Your doctor may recommend further tests to confirm an enlarged prostate or to rule out the possibility of other conditions. These tests include:
- Urinary flow testing: To measure the strength and volume of your urine, you need to urinate into a receptacle that is attached to a machine. The results of your tests will help you determine if your condition has improved or worsened over time.
- Test for post-void residual volume: This test determines if you can fully empty your bladder. This test is done by an ultrasound, or a by using a catheter that’s inserted into the bladder in order to see how much urine is left.
- 24-hour urination log. Keeping a record of how often and the amount you urinate may prove especially useful if you have frequent nighttime visits to the bathroom.
Your doctor might recommend these tests if your condition is more complicated:
- Ultrasound – To evaluate and measure your prostate, an ultrasound probe is inserted into the rectum.
- Biopsy – A transrectal ultrasound guides the needles that are used to perform the biopsy (taking a tissue sample) on the prostate. Your doctor can examine the tissue to either diagnose or rule out cancer of the prostate.

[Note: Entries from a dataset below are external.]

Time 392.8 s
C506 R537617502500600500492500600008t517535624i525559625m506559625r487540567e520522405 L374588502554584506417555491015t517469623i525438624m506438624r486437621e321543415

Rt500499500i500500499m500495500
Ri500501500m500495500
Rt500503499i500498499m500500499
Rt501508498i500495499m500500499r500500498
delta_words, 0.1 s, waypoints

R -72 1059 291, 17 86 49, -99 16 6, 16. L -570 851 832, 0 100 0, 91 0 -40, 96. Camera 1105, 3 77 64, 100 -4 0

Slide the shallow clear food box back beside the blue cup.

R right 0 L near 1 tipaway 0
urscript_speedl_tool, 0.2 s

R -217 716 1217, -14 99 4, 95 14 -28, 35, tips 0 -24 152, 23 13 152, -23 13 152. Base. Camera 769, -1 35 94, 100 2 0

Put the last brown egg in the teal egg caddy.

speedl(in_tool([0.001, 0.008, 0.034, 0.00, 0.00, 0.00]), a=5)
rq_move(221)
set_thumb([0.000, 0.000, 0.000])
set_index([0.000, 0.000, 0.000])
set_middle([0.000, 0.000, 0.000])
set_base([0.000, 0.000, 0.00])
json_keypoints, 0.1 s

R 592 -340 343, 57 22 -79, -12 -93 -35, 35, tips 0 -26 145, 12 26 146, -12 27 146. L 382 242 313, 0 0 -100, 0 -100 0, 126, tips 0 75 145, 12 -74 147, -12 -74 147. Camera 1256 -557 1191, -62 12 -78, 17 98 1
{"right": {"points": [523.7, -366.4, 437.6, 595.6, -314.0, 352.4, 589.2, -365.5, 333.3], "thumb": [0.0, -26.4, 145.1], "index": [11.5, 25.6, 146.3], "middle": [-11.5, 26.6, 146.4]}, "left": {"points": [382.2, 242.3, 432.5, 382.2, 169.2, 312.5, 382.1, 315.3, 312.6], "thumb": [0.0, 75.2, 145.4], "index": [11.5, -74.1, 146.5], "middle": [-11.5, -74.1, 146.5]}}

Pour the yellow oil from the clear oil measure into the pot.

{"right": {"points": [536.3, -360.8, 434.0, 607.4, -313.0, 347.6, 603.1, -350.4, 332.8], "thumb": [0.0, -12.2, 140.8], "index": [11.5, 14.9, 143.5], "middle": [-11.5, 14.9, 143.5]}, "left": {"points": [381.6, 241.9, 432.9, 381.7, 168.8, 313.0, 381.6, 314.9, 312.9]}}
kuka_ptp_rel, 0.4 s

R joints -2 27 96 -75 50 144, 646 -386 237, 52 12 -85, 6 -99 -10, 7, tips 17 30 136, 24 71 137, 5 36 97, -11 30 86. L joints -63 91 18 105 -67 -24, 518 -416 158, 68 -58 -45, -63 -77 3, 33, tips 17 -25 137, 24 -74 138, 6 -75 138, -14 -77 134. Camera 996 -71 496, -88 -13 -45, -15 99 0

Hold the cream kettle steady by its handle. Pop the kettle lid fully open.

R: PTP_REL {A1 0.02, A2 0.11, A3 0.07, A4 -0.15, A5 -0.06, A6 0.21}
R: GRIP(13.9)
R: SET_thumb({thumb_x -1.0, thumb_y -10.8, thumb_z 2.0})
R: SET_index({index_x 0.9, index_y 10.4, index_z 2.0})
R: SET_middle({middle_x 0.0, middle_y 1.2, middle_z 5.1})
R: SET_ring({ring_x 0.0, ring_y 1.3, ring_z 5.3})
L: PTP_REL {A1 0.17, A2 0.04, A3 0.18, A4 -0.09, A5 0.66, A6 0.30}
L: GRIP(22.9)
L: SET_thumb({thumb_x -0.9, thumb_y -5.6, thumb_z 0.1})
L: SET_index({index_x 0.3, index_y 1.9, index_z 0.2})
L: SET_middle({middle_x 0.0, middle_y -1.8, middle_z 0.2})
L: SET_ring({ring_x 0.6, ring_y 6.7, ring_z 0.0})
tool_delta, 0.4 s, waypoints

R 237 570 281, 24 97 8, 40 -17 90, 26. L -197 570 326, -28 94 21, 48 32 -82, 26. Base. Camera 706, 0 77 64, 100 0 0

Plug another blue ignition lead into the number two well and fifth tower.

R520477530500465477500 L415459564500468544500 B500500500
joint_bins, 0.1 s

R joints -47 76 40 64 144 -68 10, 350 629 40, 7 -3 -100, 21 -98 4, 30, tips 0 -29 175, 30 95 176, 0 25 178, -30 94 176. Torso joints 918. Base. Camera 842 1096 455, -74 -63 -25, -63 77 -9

- Urodynamic Testing – Used for men who are suspected of having neurological problems, or men who have had a previous prostate procedure but are still having symptoms. A catheter is inserted into the bladder through your urethra and is slowly filled with water (or air in some cases). Your doctor will then measure bladder pressure to determine the strength and condition of your bladder muscles.
- Cystoscopy – Your doctor will insert a flexible, lighted instrument, called a cystoscope, into your urethra to allow them to view inside of your bladder and urethra. Before the test, you will be administered a local anesthetic.